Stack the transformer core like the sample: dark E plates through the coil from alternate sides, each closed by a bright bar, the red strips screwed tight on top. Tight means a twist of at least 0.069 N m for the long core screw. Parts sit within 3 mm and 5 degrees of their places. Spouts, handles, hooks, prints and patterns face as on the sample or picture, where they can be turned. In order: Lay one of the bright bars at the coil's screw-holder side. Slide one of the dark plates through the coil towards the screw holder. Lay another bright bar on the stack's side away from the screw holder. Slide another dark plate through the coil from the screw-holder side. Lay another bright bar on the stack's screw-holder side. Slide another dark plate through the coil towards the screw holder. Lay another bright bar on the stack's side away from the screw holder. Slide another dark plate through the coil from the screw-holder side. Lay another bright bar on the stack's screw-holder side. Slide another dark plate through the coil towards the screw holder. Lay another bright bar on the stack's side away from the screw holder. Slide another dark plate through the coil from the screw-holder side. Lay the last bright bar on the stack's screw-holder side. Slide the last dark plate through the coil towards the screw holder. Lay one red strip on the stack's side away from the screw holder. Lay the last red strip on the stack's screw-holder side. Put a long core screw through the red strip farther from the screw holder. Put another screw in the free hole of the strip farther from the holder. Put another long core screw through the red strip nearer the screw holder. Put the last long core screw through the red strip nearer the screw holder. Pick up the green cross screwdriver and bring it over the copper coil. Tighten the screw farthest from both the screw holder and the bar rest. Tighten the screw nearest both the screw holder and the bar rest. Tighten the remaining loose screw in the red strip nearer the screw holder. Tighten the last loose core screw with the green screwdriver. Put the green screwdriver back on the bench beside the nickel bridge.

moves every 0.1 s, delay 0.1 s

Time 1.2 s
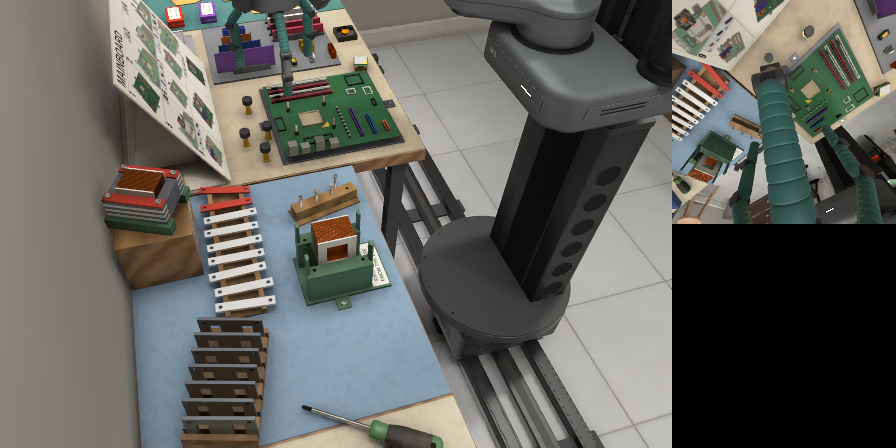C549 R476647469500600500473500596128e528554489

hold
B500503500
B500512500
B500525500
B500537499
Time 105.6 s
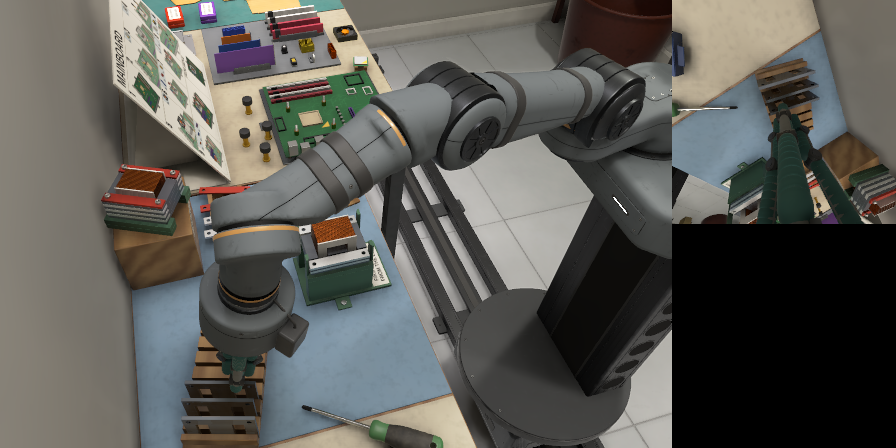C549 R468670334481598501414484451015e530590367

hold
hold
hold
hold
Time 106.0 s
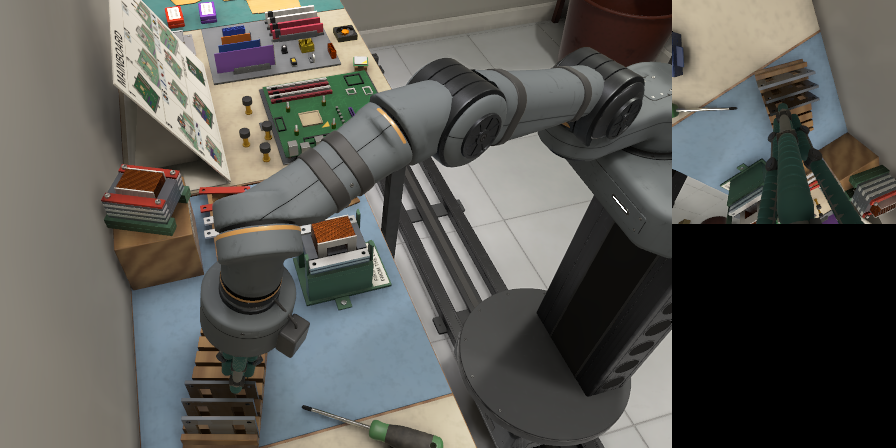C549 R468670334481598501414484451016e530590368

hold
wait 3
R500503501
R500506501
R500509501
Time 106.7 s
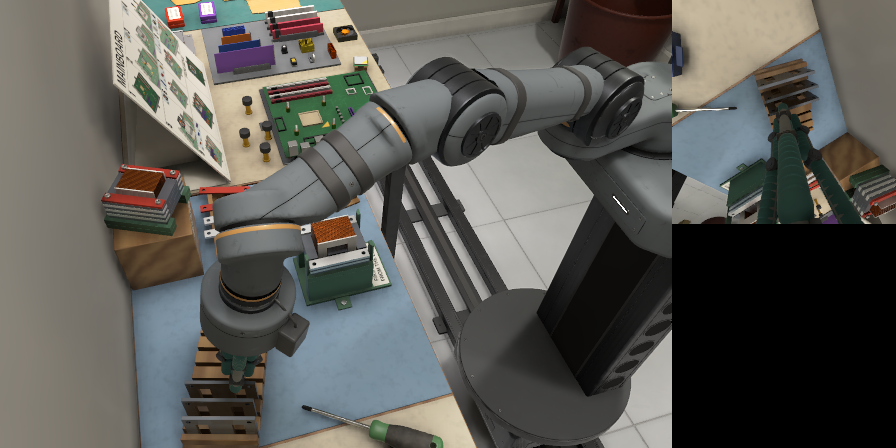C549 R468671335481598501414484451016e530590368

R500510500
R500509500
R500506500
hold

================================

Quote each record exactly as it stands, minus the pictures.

Stack the transformer core like the sample: dark E plates through the coil from alternate sides, each closed by a bright bar, the red strips screwed tight on top. Tight means a twist of at least 0.069 N m for the long core screw. Parts sit within 3 mm and 5 degrees of their places. Spouts, handles, hooks, prints and patterns face as on the sample or picture, where they can be turned. In order: Lay one of the bright bars at the coil's screw-holder side. Slide one of the dark plates through the coil towards the screw holder. Lay another bright bar on the stack's side away from the screw holder. Slide another dark plate through the coil from the screw-holder side. Lay another bright bar on the stack's screw-holder side. Slide another dark plate through the coil towards the screw holder. Lay another bright bar on the stack's side away from the screw holder. Slide another dark plate through the coil from the screw-holder side. Lay another bright bar on the stack's screw-holder side. Slide another dark plate through the coil towards the screw holder. Lay another bright bar on the stack's side away from the screw holder. Slide another dark plate through the coil from the screw-holder side. Lay the last bright bar on the stack's screw-holder side. Slide the last dark plate through the coil towards the screw holder. Lay one red strip on the stack's side away from the screw holder. Lay the last red strip on the stack's screw-holder side. Put a long core screw through the red strip farther from the screw holder. Put another screw in the free hole of the strip farther from the holder. Put another long core screw through the red strip nearer the screw holder. Put the last long core screw through the red strip nearer the screw holder. Pick up the green cross screwdriver and bring it over the copper coil. Tighten the screw farthest from both the screw holder and the bar rest. Tighten the screw nearest both the screw holder and the bar rest. Tighten the remaining loose screw in the red strip nearer the screw holder. Tighten the last loose core screw with the green screwdriver. Put the green screwdriver back on the bench beside the nickel bridge.

moves every 0.1 s, delay 0.1 s

Time 1.2 s
C549 R476647469500600500473500596128e528554489

hold
B500503500
B500512500
B500525500
B500537499
Time 105.6 s
C549 R468670334481598501414484451015e530590367

hold
hold
hold
hold
Time 106.0 s
C549 R468670334481598501414484451016e530590368

hold
wait 3
R500503501
R500506501
R500509501
Time 106.7 s
C549 R468671335481598501414484451016e530590368

R500510500
R500509500
R500506500
hold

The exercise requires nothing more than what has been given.